Asked why the decision was made to use the fifth-man score instead of a team playoff, Eric Sexton, chairman of the NCAA men’s golf committee, said there were three reasons: It is important to use the entire five-man team when determining which squad advances; it helps avoid the scenario of a multi-team playoff (such as this year); and the plan is not for individual years but a series of championships, and many times the circumstances (weather, amount of daylight) are different from year to year.
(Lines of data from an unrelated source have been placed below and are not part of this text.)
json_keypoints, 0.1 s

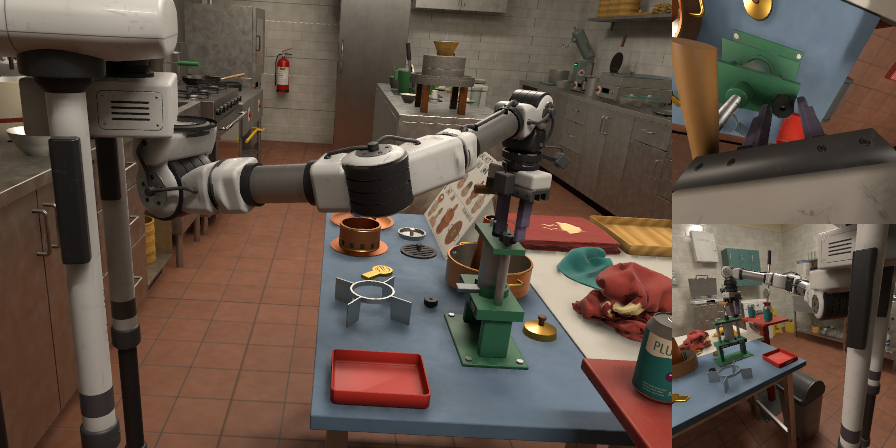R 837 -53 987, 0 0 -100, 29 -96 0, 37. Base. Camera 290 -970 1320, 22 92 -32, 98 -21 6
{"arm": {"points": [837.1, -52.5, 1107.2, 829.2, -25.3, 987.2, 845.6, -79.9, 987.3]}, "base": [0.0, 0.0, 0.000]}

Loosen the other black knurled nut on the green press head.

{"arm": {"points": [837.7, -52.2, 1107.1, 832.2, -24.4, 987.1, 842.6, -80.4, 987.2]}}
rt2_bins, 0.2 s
Said TCU coach Bill Montigel, whose team did not advance under the new system: “It puts a little incentive on your fifth man to go out there and keep fighting and not give up. If your fifth man didn’t play well, you don’t make it. I kind of like it.”

TCU’s Paul Barjon missed a 5-footer on the final hole that would have put the Horned Frogs inside the number at 26 over par. On the same hole, Florida State’s Josh Lee burned the edge on an 8-footer that would have tied the Seminoles at 27 over; they would have advanced via the tiebreaking formula.

Houston finished one shot off the cut line, in a tie for 19th, but coach Jonathan Dismuke said he still wasn’t a fan of the format change.

“These guys play a lot of golf over the course of the year,” he said, “and anybody that is 15th place or better, you deserve a chance to play the final round. It’s a shame.”

Only nine shots separate the all-important eighth spot and a tie for 14th, meaning that one of those teams that missed out could have posted a low round Monday and reached match play.